Williams also took a small role in Kenneth Branagh's star-studded and uncut version of Hamlet (1996) and also played an absent-minded inventor in Flubber (1997). After three previous Oscar nominations, Williams finally struck gold in 1998, winning the Best Supporting Actor Oscar for his searing turn as psychologist Sean Maguire opposite Matt Damon in Good Will Hunting. The scene in which Sean challenges Will about the nature of life- ending with the challenge 'your move, chief'- is absolutely gripping and moving at the same time. The 1990s rounded off with performances in What Dreams May Come, Patch Adams and Bicentennial Man (where he plays an android who wishes to become human)

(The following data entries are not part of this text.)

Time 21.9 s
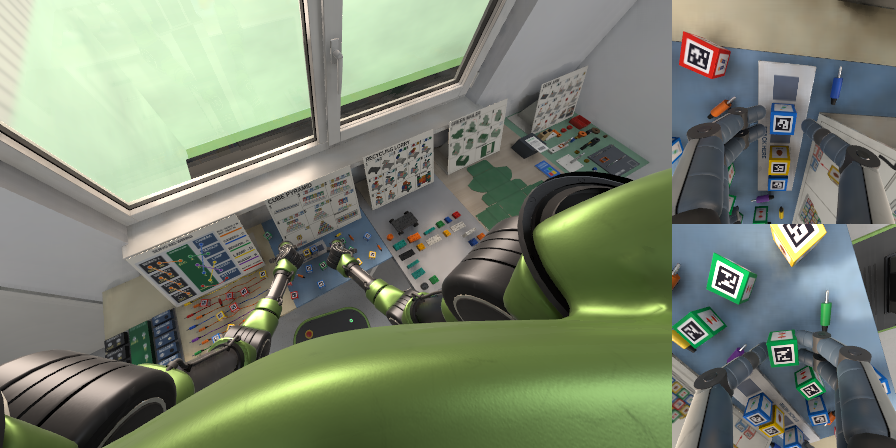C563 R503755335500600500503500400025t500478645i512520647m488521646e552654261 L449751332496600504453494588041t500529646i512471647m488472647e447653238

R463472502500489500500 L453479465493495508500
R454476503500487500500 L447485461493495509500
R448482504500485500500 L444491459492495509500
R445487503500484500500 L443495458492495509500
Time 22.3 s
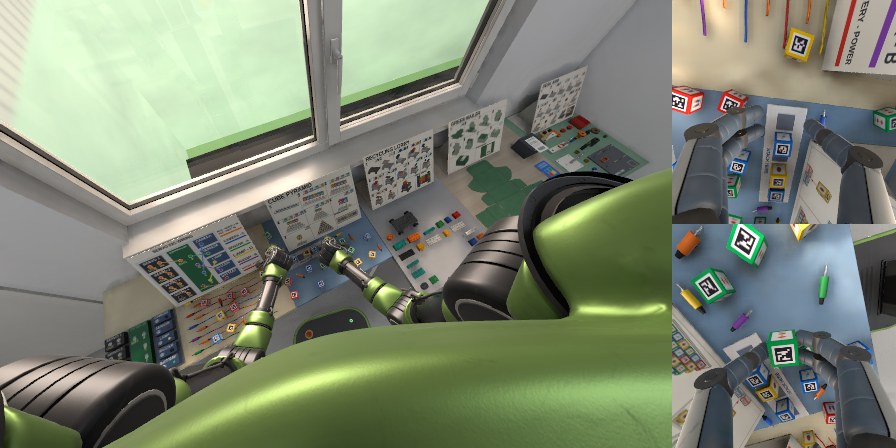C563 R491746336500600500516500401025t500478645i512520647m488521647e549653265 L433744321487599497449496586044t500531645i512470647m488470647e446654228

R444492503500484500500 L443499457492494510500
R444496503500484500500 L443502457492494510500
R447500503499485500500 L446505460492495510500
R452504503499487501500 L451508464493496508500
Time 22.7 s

In the early 2000s, Williams' career took a darker turn when he appeared in three psychological thrillers, effortlessly showcasing that he could play disturbed and dangerous as much as the comedic. In One Hour Photo (2002), he plays a shy loner who becomes obsessed with a family whose photos he develops. In Insomnia (2002), directed by Christopher Nolan, he plays a writer who is the prime suspect in a young woman's disappearance, and in the criminally underrated Death To Smoochy (2002), he plays a disgraced children's TV presenter who plans to bump off his replacement.
Throughout the 2000s, he balanced lightweight comedies (RV, License To Wed) with darker dramas (The Night Listener, The Final Cut) and voice work (Robots, Happy Feet). In 2006, he appeared as a waxwork of American President Theodore Roosevelt in Night At The Museum, reprising that role in the sequel Battle Of The Smithsonian and will appear in the third instalment Secret Of The Tomb, which completed filming earlier this year. He also appeared as American President Dwight D. Eisenhower in Lee Daniels' The Butler and starred in TV comedy The Crazy Ones opposite Sarah Michelle Gellar.
Despite an impressive filmography, Williams also loved doing stand-up comedy. His madcap stream-of-consciousness rants are a wonder to behold. His 2009 stand-up Weapons Of Self Destruction is well worth a look. It's full of brilliant one-liners, dazzlingly filthy jokes, but he is also refreshingly and brutally honest about his history of substance abuse and alcoholism.
For many people of my generation, Robin Williams was a comedy genius. The world will be a much less funny place without him in it. Our thoughts are with his family and friends at this very sad time.